My day starts at 5.30am when I wake up and get ready. Then I rouse my children and help them prepare for school.
My son attends the school where I work, so we make the short journey together, alongside other pupils who merrily wish me a good morning. As we walk, my son and I discuss the advantages of leaving the car at home - by avoiding the queue of traffic we manage to arrive on time.
Guru Nanak Sikh Academy is based in the borough of Hillingdon in West London. It's a faith school that was established in 1999 as a voluntary-aided institution. In November 2010 it became an academy. Two years later, it merged with the local primary to become an all-through academy catering for four- to 18-year-olds. It is heavily oversubscribed, with a large waiting list across all year groups.
My job title is cover supervisor and my role is to provide cover wherever a teacher is absent. I hear a lot of horror stories about the hell teachers endure at other secondaries, which makes me feel proud and privileged that I work at a good school and am able to do my job without any major behavioural problems.

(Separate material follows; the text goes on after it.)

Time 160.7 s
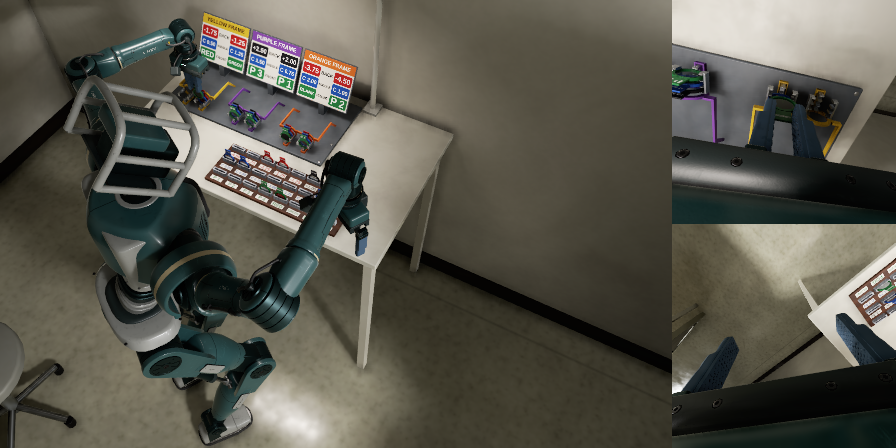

At 7.45am I'm given a timetable of the lessons I am expected to cover that day - I call it my "lucky bag". It all depends on the number of absent teachers and whether any staff members are on school trips or attending courses.
It may be maths with Year 7 (aged 11-12), geography with Year 11 or Sikh studies with Year 9. No two days are the same and it is the thrill of the unknown timetable that makes every day so fulfilling. Walking through the corridors and hearing pupils ask "Are you covering us today, Miss?", then hearing their groans when I say "No, not today", makes my job so worthwhile and makes me feel especially valued.
As the academy is a faith school, an integral part of the education we provide involves a daily visit to the gurdwara, the Sikh place of worship. Prayers are recited in the morning and the Hukamnama (similar to a command) is taken from the Guru Granth Sahib (the Sikh book of scriptures).
With seven 45-minute lessons in a day, a 20-minute break in the morning and one hour for lunch, home time at 3.15pm comes quickly. I pop over to the primary part of the school, collect my son and walk home, where I enjoy the rest of the evening in the garden.
I use the time to catch up on the growing pile of studying I have to do for my teaching degree, which I have recently started on my journey towards becoming a qualified teacher. But it's not easy: as well as trying to study, I also have to prepare dinner and make sure the children's homework is complete before I get them ready for bed.
Once that's done, it's time to catch up on EastEnders before putting myself to bed, too.